“I’ll wear orange…or is it red? And have a purple umbrella that I’ll wave around at people,” she laughs.
Ngaire traces her love for older people back to visiting her maternal grandmother in Motueka.
“She was inspirational to me. She had a huge garden and she was very active. She also had a very positive attitude, accepted what happened and just got on with it. The fact that she got to be 95 always struck me. My mother died quite young. So it was great to have grandma.”
Ngaire is Head of the School of Population Health and a Professor of General Practice and Primary Health Care at the University of Auckland. Since 2010 she has been co-principal investigator of a longitudinal study – Life and Living in Advanced Age: a Cohort Study in New Zealand (LiLACs NZ). Participants include 500 non-Māori who are now 90, and 400 Māori currently aged between 85 and 95.
The research aims to help people to plan better for their own health and wellbeing in later life. It will allow older Kiwis to share their wisdom with future generations, and to inform the development of local and national policies to benefit older people.
Information from the LiLACs study will be useful for baby boomers too. If current indicators are correct, a greater proportion of boomers can expect to live to 100 – when, in research terminology "advanced age" (those aged 80 – 99) gives way to "exemplary age" (100+).
Trends are emerging from the LiLACs NZ study that could help the boomers increase their wellbeing in advanced years.
“Those who are active in their families and connected to their communities can maintain a positive attitude more easily, even when they lose people close to them, as older people inevitably do,” Ngaire explains.
“We sometimes have this impression that older people will be a burden on society, but actually they’re living independently, and they are making significant contributions to their families.
“Physical health is important, but not as important as you might think. Many participants have chronic conditions, but they don’t actually think their health or quality of life is too bad. The people who are quite disabled can still have good social connections.”
On the down side, lack of balance, poor oral hygiene and money problems affect wellbeing.
“Falls are a problem, three-quarters of participants have dentures, and about a quarter have difficulty chewing. That seems like something very simple but it’s a significant factor for losing weight and not doing so well if you can’t eat properly.”
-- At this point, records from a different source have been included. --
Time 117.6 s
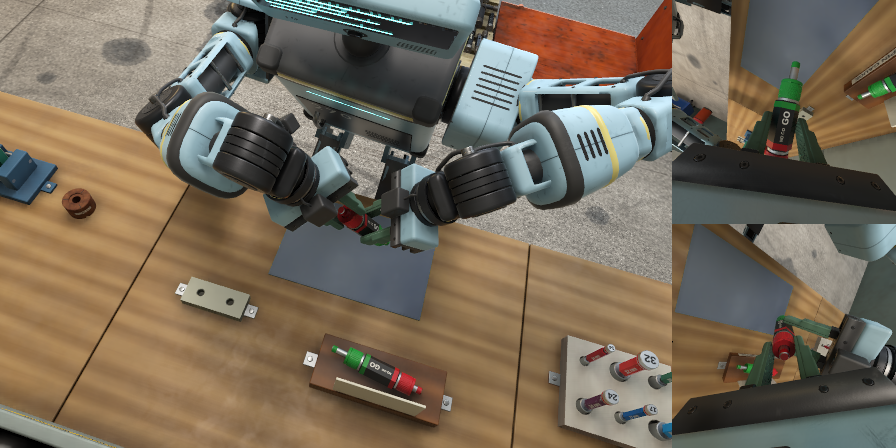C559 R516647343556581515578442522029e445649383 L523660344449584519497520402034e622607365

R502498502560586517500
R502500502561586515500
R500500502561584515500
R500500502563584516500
As for income, large numbers of this cohort rely on NZ Superannuation.
“The women seem to be particularly at risk of having a very low income. If you own your own house and have to do the maintenance, that’s quite a big burden. Those who say they can’t make ends meet have lower health-related quality of life, because I think they’re worrying about money.”
Information about the benefits of intergenerational relationships as we age comes from the Māori data, where mokopuna (grandchildren) are a main source of sustenance both psychologically and physically. About 25–30% are living intergenerationally, many with their grandchildren.
“There are many different contributions grandparents make to their mokopuna, including co-raising them,” Ngaire says.
“Among the Māori cohort at least half of them are fluent in te reo and most of those are teaching it to their grandchildren – passing on wisdom and skills.
“Māori participants are called on more to do the protocol-driven activities related to their culture and that gives them a real role. They are looked upon for wisdom and direction. For non-Māori participants it’s more difficult to identify that they’re a significant positive role model for a younger generation. I worry about that.”
Asked what she’s learned from the LiLACs NZ study that could be applied in her own life as she grows older, Ngaire says not living beyond your means and maintaining a broad range of activities. But what has struck her most strongly is that while physical health is important to older people, it’s not as important as she first thought.
“People who have complex chronic conditions seem to accept that it’s part of their life. What they’re really interested in is their families, their social activities and the other things that they do. People manage to compromise and do things the best they can. And that’s what I’ve learned too. I’ve learned that you’ve got to just get on with it.”
Now that sounds like something her Motueka grandma might have said.